絞りリング多用派の自分としてはこの機能に必要性は感じませんが、フジの単焦点のリングは緩く回りやすいので、Aモード固定派の人にはありがたい機能だと思います。
重量チェック
いろんな状態で重量を測ってみました。
レンズ本体のみ
前後キャップとフィルターを外し、単純にレンズの重量のみを測った状態です。
364gでした。
カタログ上は370gなのでわずかに軽いです。フジは基本的にカタログ通りの重量が出るイメージなので置き方の問題かもしれません。
レンズフード
24gでした。
至ってフツーの重量です。広角から標準画角のフジノンレンズのプラフードは30gいかない範囲で納まるものが多いですね。
F1.4のメタルフードシリーズは40gを超えてくる上、当てたりすると塗装が剥がれたりするのでよほど好みでない限りは性能も良いプラフードがおすすめです。
自分はXF23mmF1.4Rはダサすぎて角型メタルフードにしたけどね
本体+フード+保護フィルター
レンズフードと前玉を保護するレンズ保護フィルターを取り付けた重量です。
409gでした。
フィルターの実測値が21gだったので、364+24+2=409と測定値ぴったりです。
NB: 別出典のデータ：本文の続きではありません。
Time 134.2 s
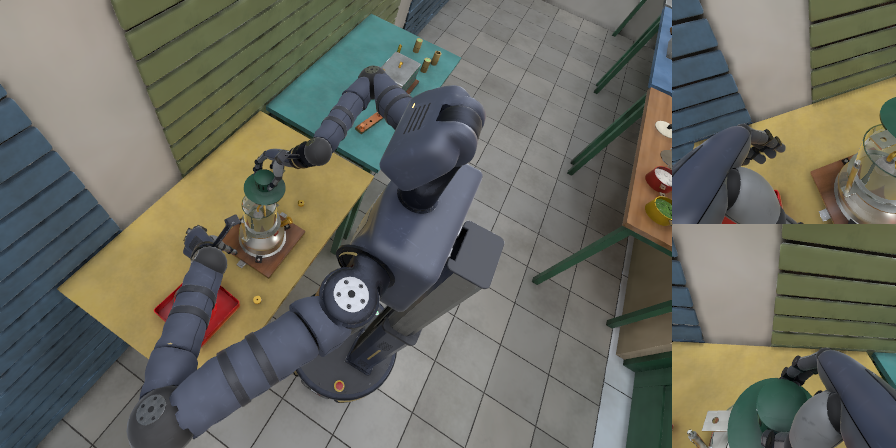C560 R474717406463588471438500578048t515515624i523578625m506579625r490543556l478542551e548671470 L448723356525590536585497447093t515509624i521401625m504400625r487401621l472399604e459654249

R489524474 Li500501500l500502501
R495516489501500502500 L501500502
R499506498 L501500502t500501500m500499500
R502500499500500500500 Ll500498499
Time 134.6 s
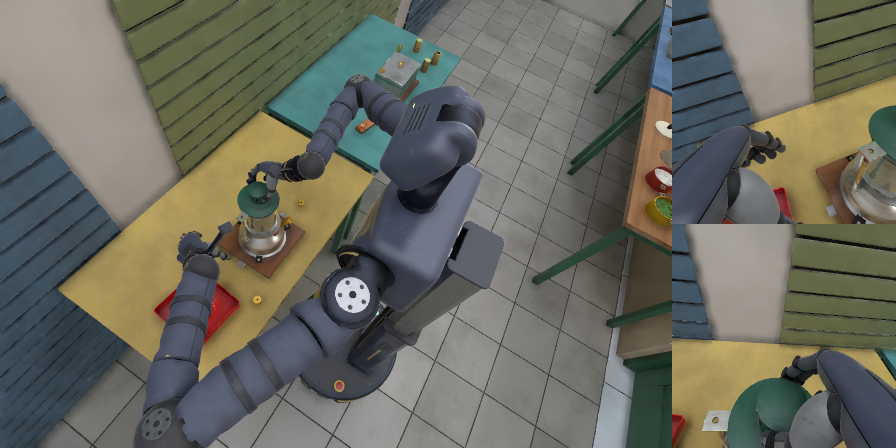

ということで今回のレンズはカタログ値より軽めでした。
単焦点レンズで400g越えは中々…と思いましたが、フルサイズF1.4の単焦点と比べれば重さもサイズも全然小さいですし、ボケ量基準でフルサイズF1.8と比較したとしても、重量こそ重いもののサイズ感はそれほど大差ない感じですね。(個人的にボケ量でF値を換算してレンズの優劣を語る風潮は嫌いなのですが)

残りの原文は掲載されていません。